Вернувшись из университета этим днем, Ким только тем и занимался, что перечитывал еще и еще раз все документы. В них было всё, о чём его предупреждали и к чему готовили предыдущие полгода. «Все данные об экспедиции строго засекречены… 8 участников… Цель: изучение и сбор данных о составе земной коры региона… Хабаровский край… Тугуро-Чумиканский район…». Его западная часть — самое желанное и труднопроходимое место для исследований всех ученых мира. «Обстановка на месте: нет данных, население: нет данных». «Конечно, — подумал Ким, — эти места ведь никто толком так до сих пор и не исследовал, всё вдохновение и можно искать только на карте, составленной с космического спутника. До ближайшего населенного пункта — прибрежного местечка Чумикан — сотни километров. В непроходимых условиях тех мест это расстояние смело можно умножать в десять, а то и в пятнадцать раз. Да и чем может помочь маленькое село в случае, если экспедиция попадет в беду? Ведь там даже и больницы как таковой нет. До крупных же городов и того в несколько раз дальше».
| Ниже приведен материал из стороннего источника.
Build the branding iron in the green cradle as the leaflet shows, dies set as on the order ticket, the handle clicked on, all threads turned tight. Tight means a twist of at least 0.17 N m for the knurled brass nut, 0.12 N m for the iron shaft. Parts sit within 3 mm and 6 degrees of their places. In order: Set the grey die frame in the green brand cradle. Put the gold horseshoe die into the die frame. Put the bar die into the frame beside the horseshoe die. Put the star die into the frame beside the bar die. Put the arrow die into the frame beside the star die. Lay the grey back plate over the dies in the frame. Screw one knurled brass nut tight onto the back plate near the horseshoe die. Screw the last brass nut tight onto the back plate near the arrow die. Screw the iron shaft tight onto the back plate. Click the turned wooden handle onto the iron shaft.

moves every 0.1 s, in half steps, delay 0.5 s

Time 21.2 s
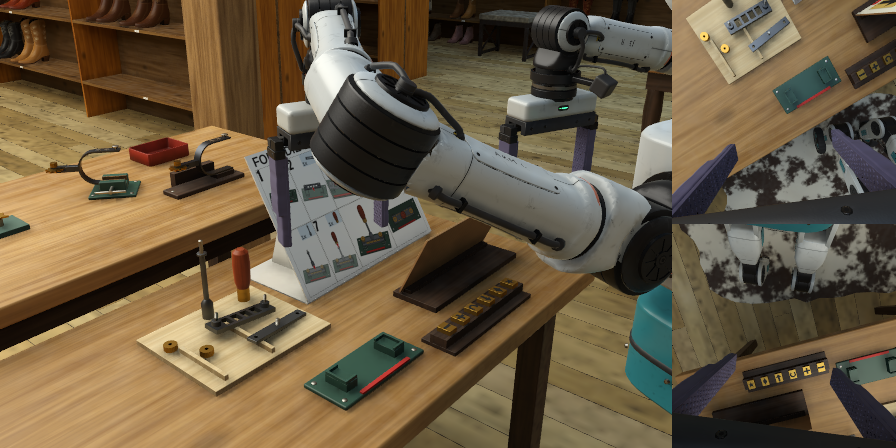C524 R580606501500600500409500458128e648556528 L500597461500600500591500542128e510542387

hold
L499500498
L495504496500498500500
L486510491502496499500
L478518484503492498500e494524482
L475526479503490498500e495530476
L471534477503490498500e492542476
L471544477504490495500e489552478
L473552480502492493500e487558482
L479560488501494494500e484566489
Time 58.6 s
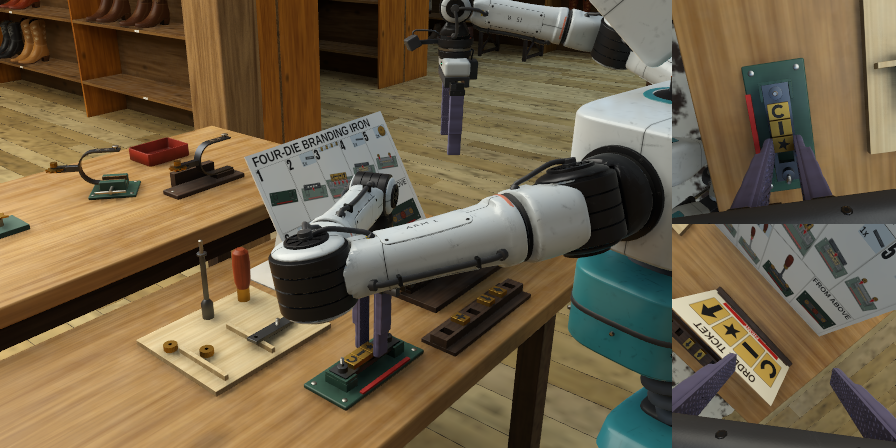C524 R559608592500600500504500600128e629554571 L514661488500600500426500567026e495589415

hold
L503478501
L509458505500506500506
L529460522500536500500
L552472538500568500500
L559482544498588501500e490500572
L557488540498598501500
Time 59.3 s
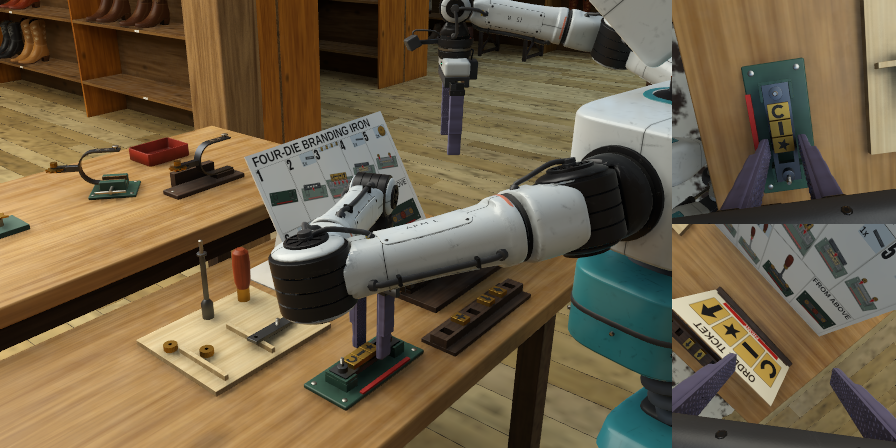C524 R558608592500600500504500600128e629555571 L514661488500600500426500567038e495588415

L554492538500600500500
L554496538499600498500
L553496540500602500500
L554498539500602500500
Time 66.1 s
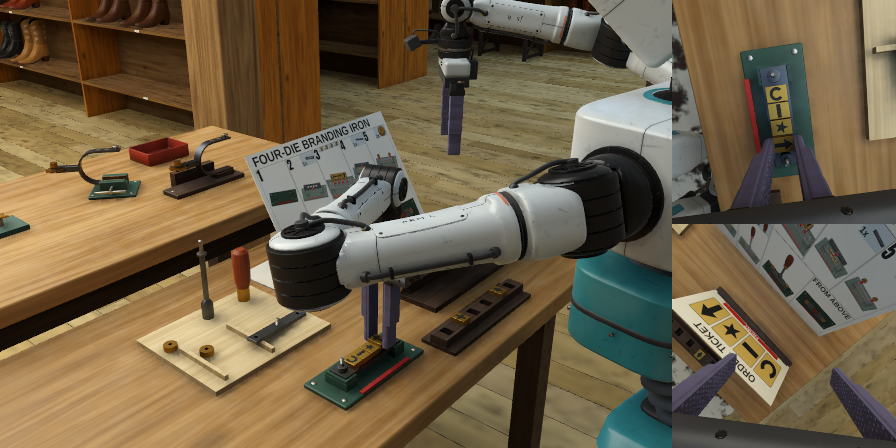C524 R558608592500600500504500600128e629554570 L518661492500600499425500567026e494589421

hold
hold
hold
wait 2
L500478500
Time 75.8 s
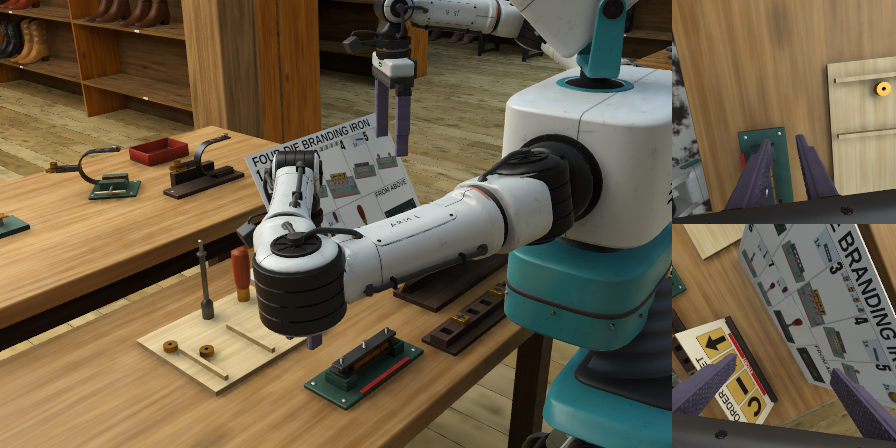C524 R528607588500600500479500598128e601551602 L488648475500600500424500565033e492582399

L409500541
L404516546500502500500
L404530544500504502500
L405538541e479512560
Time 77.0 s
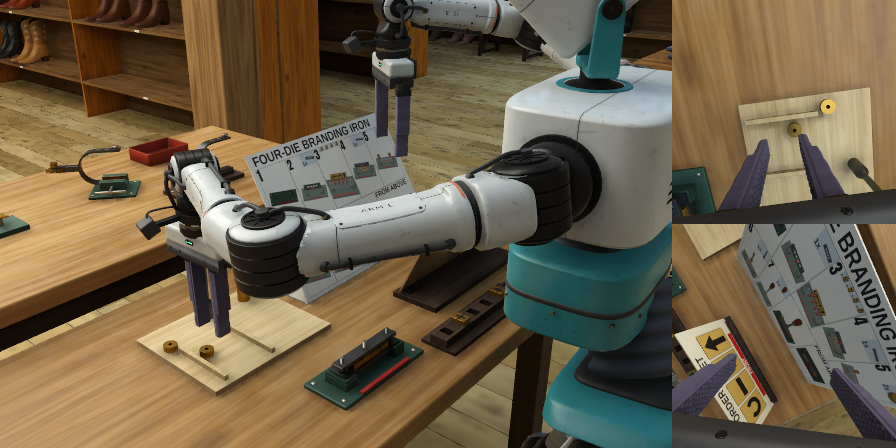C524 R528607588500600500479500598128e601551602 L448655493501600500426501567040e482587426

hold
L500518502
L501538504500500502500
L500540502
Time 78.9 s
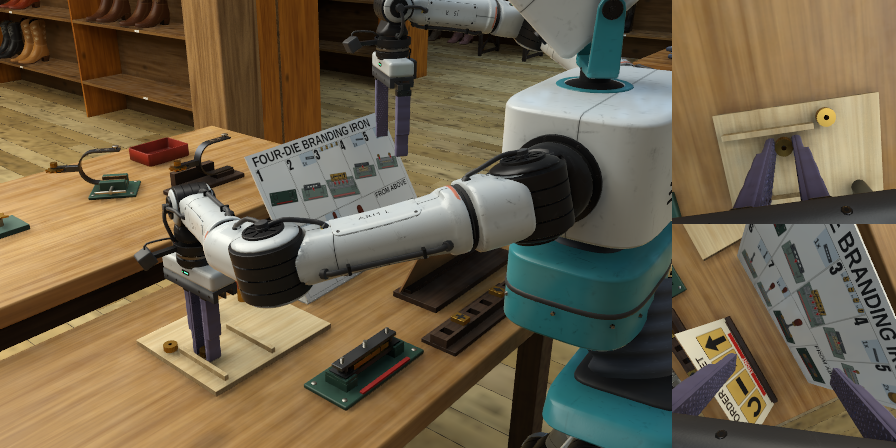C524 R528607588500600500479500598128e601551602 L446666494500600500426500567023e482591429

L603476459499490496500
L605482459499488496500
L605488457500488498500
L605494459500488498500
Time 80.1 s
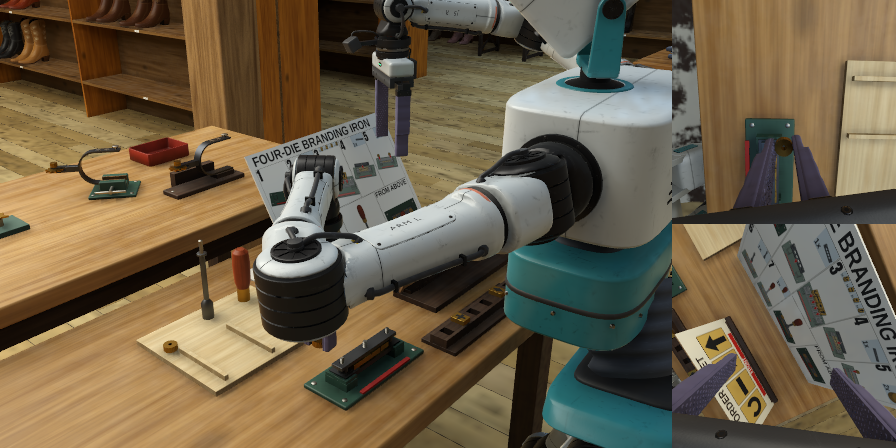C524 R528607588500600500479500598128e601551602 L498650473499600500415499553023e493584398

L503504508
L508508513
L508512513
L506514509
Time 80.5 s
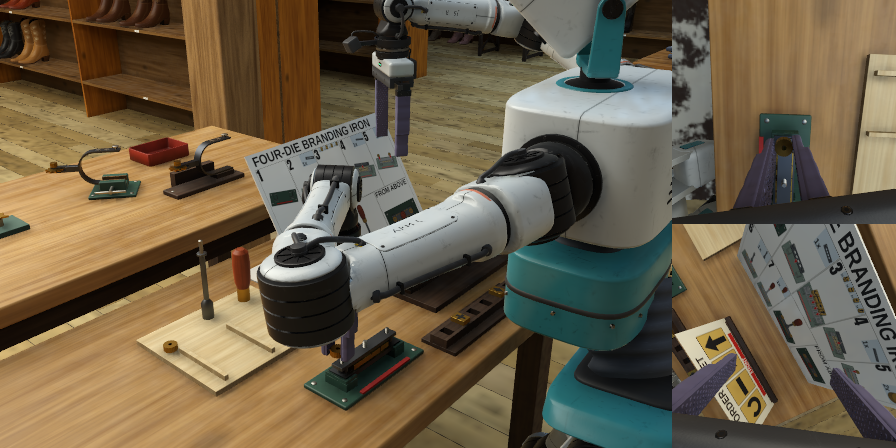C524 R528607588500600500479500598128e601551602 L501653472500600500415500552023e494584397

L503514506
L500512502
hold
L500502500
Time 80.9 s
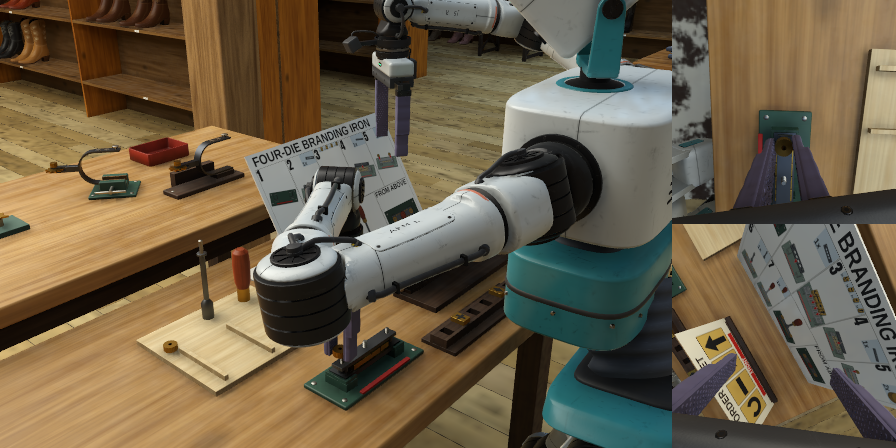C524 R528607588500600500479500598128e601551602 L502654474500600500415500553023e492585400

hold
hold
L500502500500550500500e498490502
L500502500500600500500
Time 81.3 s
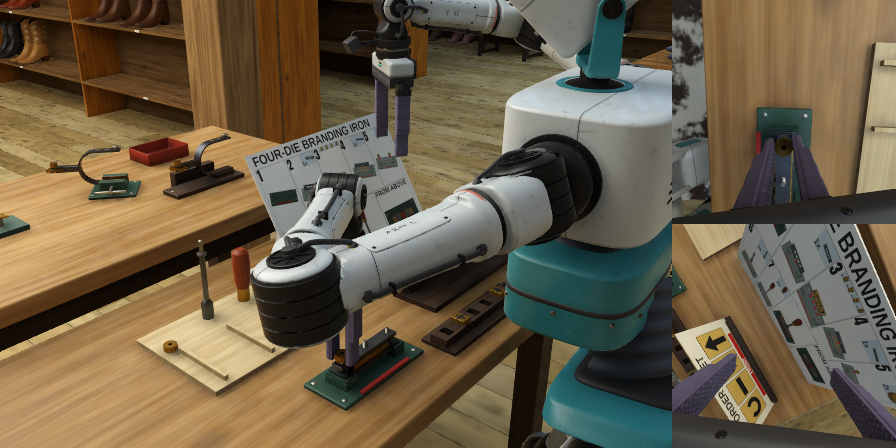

Разумеется, Ким и до этого момента участвовал во многих геологических экспедициях, но не в таких, а в учебных, ознакомительных, студенческих, по давно изведанным местам и исхоженным тропам. Но вот в чём было его недоумение, так это в том, почему внешне эта экспедиция сразу казалось более засекреченной, чем все остальные. Даже если взять в расчет то, что это первая серьезная геологическая разведка на Дальнем Востоке, секретов и странностей в подготовке к экспедиции, в ее деталях, было несоизмеримо больше, чем казалось разумным. С остальными семью участниками он лично не был знаком даже сейчас, им не разрешали видеться. Он мог лишь изучать их досье, биографии, видеть фотографии из личных дел, даже подробно ознакомиться с содержанием их дипломных и курсовых работ, если потребовалось бы, но увидеть этих студентов вживую, поговорить с ними ему ни за что не разрешалось, как понял Ким, им самим также воспрещалось видеться друг с другом по неизвестным причинам. Все они были из разных высших учебных заведений страны, и более того — из разных городов. Из Москвы, в частности, кроме Кима никого не было. Даже не все из них получили диплом геологического факультета, как бывает всегда, часть его будущих товарищей по экспедиции изучала совсем другие науки. Их всех и роднили лишь идеальная успеваемость и примерно один возраст.